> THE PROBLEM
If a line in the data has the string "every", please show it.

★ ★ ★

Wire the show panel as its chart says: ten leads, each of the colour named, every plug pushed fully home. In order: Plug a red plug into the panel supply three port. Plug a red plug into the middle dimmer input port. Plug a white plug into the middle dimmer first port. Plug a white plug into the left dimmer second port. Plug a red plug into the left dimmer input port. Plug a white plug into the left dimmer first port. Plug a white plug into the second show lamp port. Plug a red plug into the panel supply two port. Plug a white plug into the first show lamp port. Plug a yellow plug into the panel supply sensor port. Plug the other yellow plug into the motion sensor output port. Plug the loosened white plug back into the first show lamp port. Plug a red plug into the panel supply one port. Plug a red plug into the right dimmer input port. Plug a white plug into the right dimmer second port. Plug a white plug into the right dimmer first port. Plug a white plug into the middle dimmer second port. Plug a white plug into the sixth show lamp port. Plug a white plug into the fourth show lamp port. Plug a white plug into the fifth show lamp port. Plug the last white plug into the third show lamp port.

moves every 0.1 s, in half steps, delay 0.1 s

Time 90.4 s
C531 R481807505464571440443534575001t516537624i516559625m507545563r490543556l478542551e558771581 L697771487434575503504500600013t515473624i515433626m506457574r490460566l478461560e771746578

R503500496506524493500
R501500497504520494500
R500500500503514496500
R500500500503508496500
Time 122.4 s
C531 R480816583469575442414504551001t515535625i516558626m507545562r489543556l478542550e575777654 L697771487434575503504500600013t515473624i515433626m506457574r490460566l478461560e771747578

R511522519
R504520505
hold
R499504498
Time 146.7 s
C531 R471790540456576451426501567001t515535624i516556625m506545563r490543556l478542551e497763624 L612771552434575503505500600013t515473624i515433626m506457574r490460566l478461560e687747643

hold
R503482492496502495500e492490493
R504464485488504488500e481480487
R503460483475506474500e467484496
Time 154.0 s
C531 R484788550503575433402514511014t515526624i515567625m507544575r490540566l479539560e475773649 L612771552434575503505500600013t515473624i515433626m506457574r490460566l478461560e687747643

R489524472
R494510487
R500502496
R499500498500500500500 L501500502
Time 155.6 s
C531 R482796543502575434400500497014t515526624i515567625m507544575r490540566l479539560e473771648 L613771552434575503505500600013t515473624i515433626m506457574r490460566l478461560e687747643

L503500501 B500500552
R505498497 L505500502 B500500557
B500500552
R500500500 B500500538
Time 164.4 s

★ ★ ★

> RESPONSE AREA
Wire the show panel as its chart says: ten leads, each of the colour named, every plug pushed fully home. In order: Plug a red plug into the panel supply three port. Plug a red plug into the middle dimmer input port. Plug a white plug into the middle dimmer first port. Plug a white plug into the left dimmer second port. Plug a red plug into the left dimmer input port. Plug a white plug into the left dimmer first port. Plug a white plug into the second show lamp port. Plug a red plug into the panel supply two port. Plug a white plug into the first show lamp port. Plug a yellow plug into the panel supply sensor port. Plug the other yellow plug into the motion sensor output port. Plug the loosened white plug back into the first show lamp port. Plug a red plug into the panel supply one port. Plug a red plug into the right dimmer input port. Plug a white plug into the right dimmer second port. Plug a white plug into the right dimmer first port. Plug a white plug into the middle dimmer second port. Plug a white plug into the sixth show lamp port. Plug a white plug into the fourth show lamp port. Plug a white plug into the fifth show lamp port. Plug the last white plug into the third show lamp port.
moves every 0.1 s, in half steps, delay 0.1 s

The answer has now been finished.